Monday, January 2, 2012

Lehman Brothers and The Guiding Light

Date Published: 09/15/2009

What do the first anniversary of the collapse of Lehman Brothers and the last episode of The Guiding Light have in common? The Lehman Brothers was founded in 1859. The Guiding Light (“the” was dropped in 1975) started on radio in 1937 and on television in 1952. They became such established fixtures of culture in the United States that imagining life without them became unthinkable. But they are gone (Guiding Light’s last episode: Friday, September 18, 2009).

When established institutions come to the end of their time, we are reminded that what seems permanent to us is truly transitory. Rome thought of itself as eternal. Nazi Germany called itself the “Thousand Year Reich.” The British Empire proclaimed that the sun never set on British soil.
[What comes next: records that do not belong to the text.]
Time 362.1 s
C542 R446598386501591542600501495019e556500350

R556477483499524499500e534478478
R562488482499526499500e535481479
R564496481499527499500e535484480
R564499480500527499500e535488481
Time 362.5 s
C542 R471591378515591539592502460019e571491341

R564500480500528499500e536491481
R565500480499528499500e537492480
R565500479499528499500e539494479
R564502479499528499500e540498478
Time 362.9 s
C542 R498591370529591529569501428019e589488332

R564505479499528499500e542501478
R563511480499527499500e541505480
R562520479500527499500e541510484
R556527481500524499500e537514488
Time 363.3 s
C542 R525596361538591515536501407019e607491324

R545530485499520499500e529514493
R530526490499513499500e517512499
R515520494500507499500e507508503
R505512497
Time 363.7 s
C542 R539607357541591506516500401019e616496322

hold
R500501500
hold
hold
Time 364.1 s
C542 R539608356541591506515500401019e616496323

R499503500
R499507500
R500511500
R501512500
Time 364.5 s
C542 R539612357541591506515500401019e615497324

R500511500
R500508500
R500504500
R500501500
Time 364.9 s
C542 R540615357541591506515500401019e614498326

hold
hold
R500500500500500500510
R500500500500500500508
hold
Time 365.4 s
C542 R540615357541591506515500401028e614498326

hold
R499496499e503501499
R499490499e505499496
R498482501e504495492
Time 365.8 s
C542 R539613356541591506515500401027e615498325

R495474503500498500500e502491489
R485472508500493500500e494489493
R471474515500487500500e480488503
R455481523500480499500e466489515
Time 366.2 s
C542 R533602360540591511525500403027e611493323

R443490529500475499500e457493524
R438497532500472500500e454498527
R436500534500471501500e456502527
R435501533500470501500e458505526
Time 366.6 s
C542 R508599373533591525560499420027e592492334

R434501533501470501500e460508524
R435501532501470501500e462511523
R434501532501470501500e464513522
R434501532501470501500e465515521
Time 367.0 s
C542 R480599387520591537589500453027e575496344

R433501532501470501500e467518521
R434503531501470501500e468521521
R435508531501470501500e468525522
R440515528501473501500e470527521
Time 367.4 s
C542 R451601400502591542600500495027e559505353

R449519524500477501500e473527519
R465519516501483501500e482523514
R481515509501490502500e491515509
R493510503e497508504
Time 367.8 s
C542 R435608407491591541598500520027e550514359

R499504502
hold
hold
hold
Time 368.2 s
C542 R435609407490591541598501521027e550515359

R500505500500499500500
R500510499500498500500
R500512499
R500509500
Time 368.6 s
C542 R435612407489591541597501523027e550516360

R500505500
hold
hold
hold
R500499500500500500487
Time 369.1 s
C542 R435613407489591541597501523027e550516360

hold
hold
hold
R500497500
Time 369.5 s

But Isaiah 40:8 tells a greater truth: “The grass withers, the flower fades; but the word of our God will stand forever.” (cf. 1 Peter 1:23)

I have never been one to compare the United States to Rome or any other past empire and wring my hands over the impending doom implicit in some growing decadence. But I do know the time will come when everything that seems so familiar and comfortable and established to us will go the way of Lehman Brothers and The Guiding Light. I say that, not with alarm or despair, but with a confidence that the Word of God will stand through all of these changes.

In our time of unsettling transitions, as generations rise and pass away, and with them their cherished institutions, the Church of Jesus Christ will persist, springing up unexpectedly out of the ashes of failed human creations. The persistence of the Church points ahead to the only truly eternal hope: the Kingdom of God. When we try to substitute anything transitory for the Kingdom of God, we are susceptible to idolatry. But when we keep our focus on the Kingdom of God, we can proceed through all transitions, however tumultuous they may be, with hope and a steady course.